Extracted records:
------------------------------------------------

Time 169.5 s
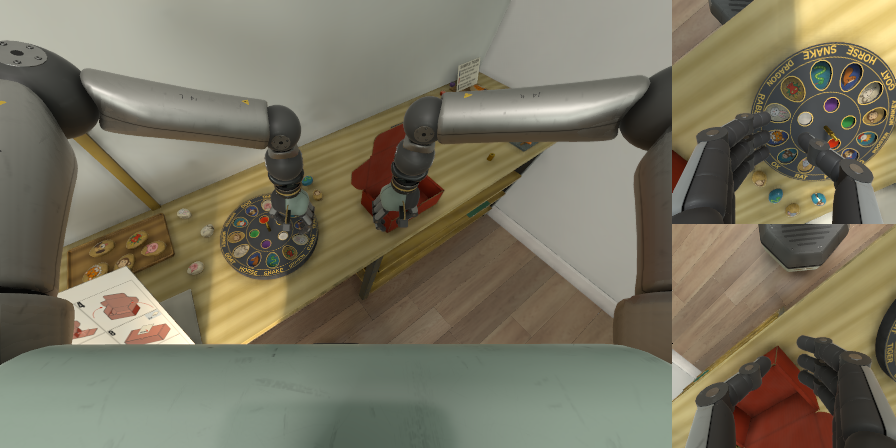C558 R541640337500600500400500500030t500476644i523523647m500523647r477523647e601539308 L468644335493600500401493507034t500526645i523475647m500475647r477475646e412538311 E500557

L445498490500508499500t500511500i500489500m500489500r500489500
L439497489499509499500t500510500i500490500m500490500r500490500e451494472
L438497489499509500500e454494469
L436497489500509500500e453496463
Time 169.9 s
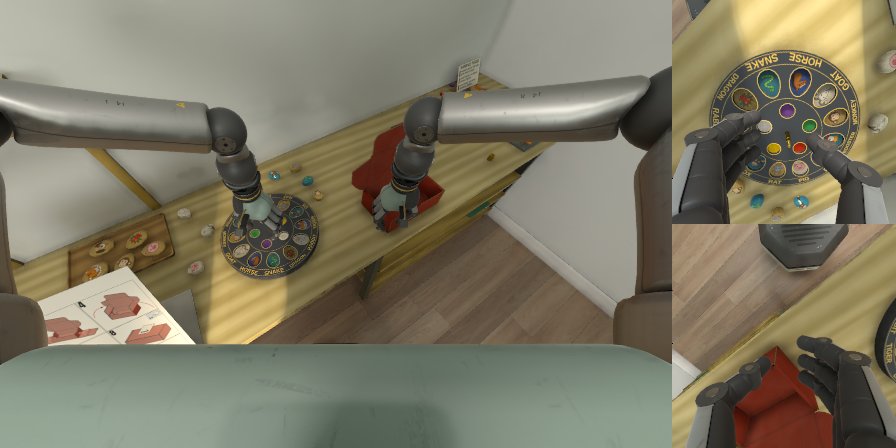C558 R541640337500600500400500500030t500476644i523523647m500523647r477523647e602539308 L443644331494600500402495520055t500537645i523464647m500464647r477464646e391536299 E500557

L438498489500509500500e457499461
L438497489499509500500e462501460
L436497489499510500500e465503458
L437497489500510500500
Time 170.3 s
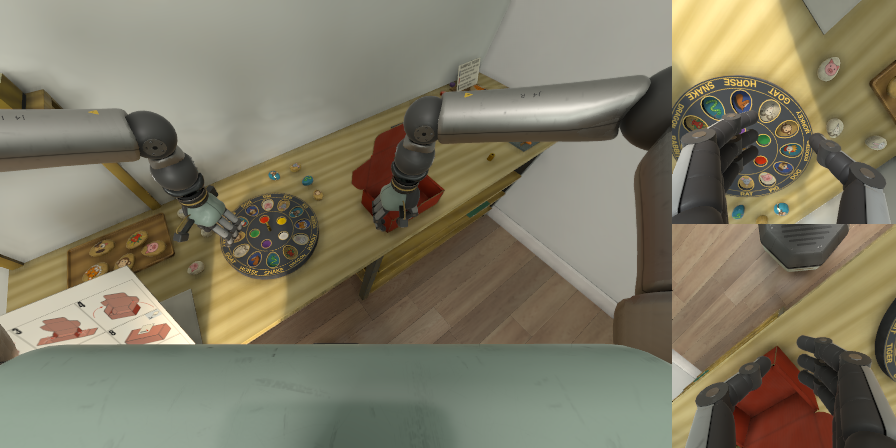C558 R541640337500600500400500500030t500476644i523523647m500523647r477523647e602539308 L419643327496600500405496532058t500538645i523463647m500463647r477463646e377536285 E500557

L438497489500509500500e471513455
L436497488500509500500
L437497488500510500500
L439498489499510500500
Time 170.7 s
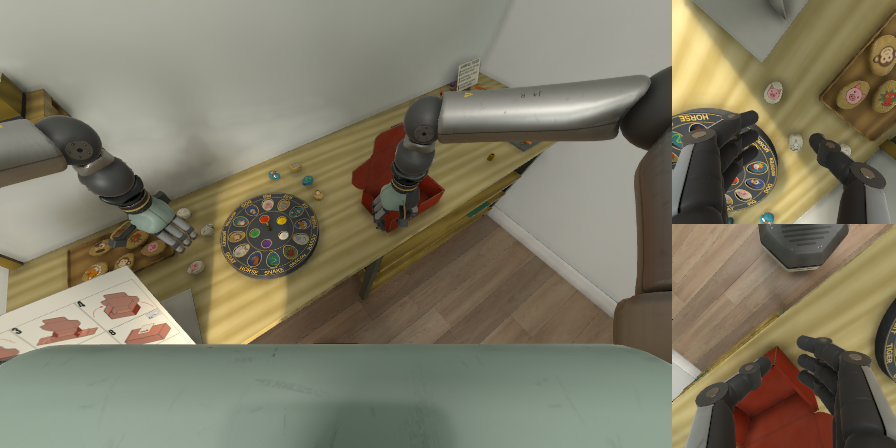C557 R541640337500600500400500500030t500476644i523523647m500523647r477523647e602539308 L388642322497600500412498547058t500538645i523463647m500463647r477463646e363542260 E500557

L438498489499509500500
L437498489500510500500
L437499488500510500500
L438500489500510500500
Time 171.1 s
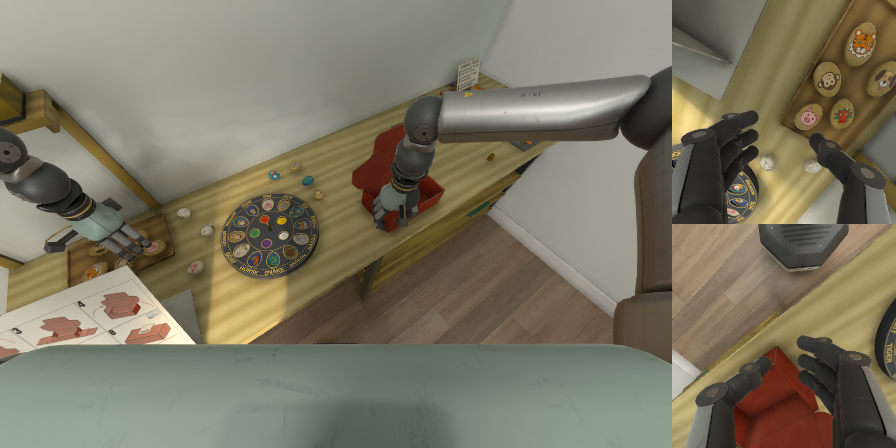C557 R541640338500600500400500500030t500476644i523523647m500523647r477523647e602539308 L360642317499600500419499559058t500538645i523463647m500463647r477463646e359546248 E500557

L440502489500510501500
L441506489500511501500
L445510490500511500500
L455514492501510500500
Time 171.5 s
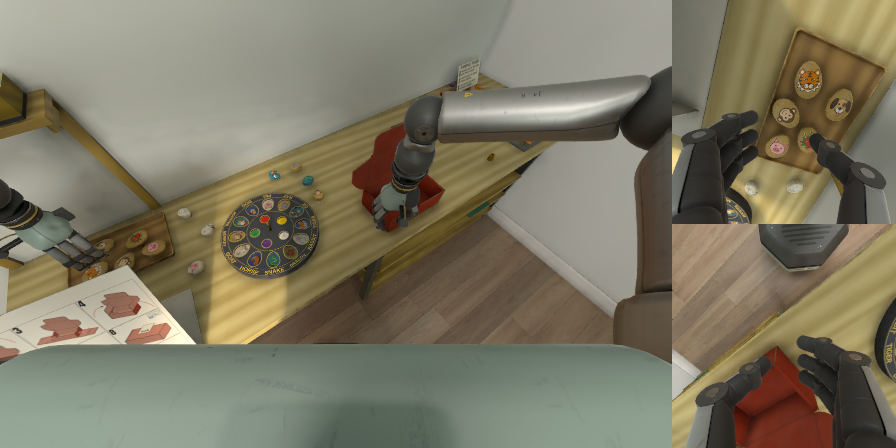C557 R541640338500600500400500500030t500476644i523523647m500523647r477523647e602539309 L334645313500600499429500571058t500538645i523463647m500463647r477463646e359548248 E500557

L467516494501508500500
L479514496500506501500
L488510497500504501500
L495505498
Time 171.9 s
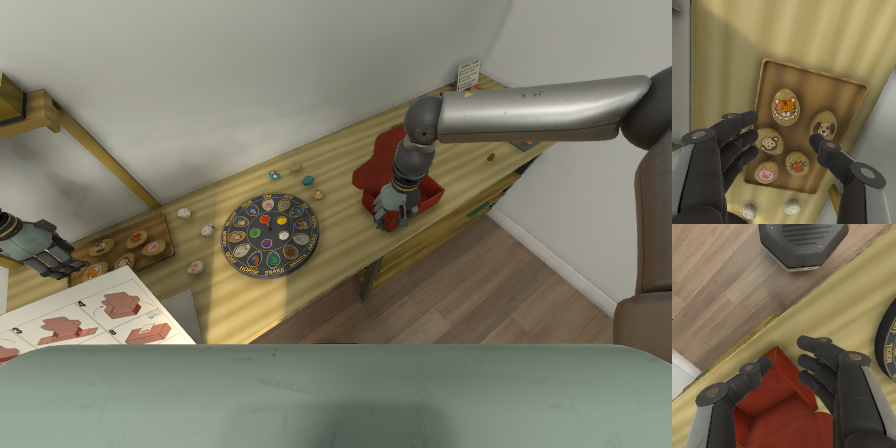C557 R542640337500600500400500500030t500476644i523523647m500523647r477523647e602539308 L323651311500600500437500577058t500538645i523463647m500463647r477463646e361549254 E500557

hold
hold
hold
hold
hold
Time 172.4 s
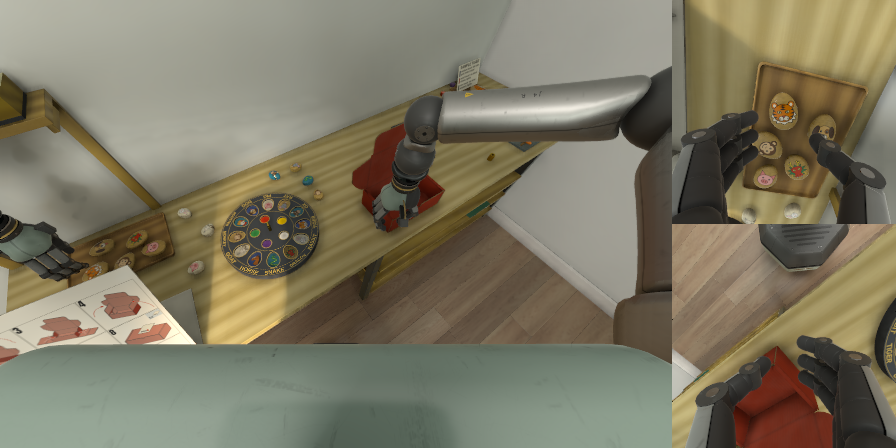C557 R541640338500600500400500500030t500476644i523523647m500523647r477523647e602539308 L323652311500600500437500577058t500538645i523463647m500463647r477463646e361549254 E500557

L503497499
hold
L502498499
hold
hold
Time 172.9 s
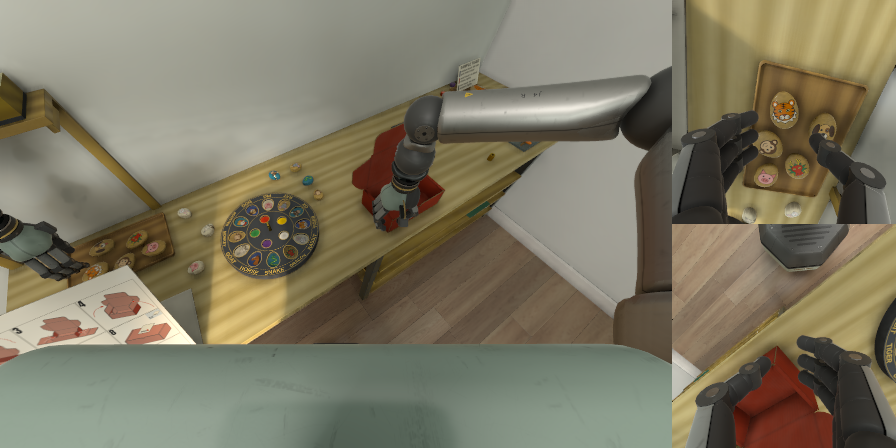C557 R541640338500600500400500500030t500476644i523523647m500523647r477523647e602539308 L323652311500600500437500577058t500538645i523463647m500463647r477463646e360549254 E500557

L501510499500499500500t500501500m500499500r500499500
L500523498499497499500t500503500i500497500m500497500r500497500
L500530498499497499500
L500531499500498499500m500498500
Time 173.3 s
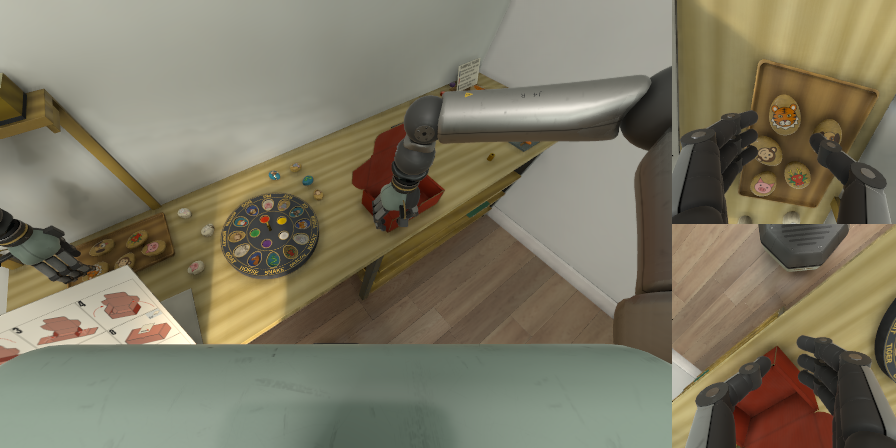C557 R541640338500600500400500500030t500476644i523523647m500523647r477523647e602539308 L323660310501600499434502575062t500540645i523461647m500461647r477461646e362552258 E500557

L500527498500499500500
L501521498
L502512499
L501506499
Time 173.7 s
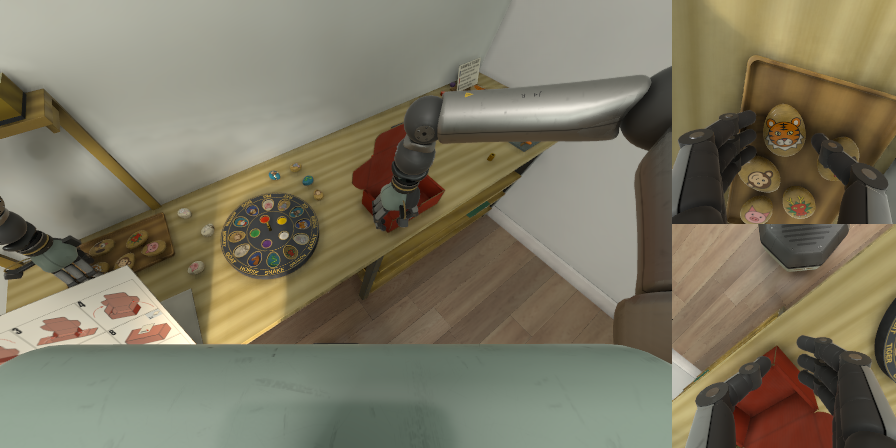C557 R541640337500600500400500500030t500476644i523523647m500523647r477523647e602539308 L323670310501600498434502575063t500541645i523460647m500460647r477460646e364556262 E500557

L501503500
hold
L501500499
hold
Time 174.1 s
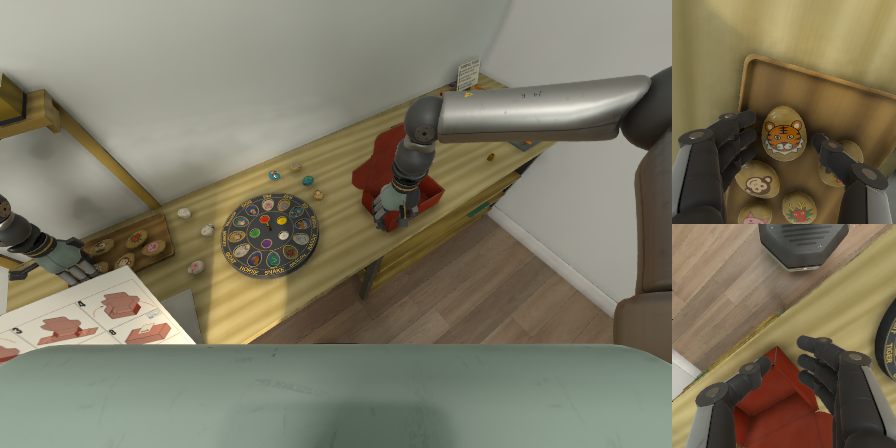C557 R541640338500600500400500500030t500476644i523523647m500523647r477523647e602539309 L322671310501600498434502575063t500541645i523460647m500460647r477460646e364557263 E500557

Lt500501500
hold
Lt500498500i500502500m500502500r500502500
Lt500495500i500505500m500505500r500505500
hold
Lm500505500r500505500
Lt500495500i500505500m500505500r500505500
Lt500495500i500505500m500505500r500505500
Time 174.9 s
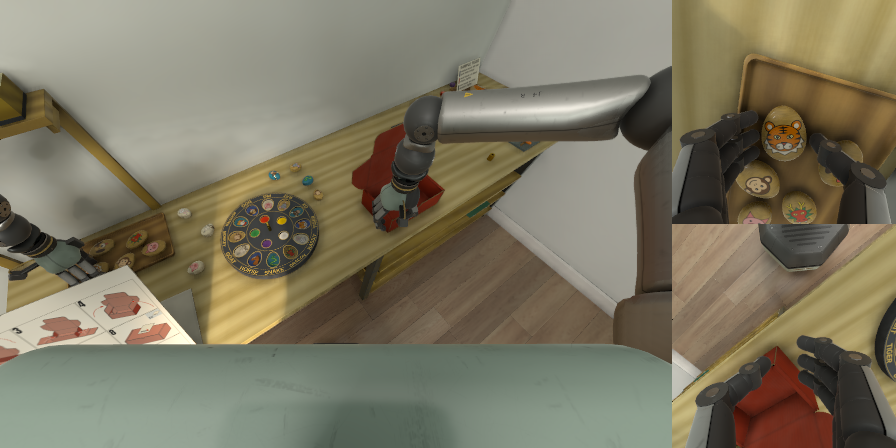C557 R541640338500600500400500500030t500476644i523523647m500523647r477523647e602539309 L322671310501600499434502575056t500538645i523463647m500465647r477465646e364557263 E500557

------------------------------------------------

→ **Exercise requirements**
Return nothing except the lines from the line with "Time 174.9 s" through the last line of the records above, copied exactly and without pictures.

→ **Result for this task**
Time 174.9 s
C557 R541640338500600500400500500030t500476644i523523647m500523647r477523647e602539309 L322671310501600499434502575056t500538645i523463647m500465647r477465646e364557263 E500557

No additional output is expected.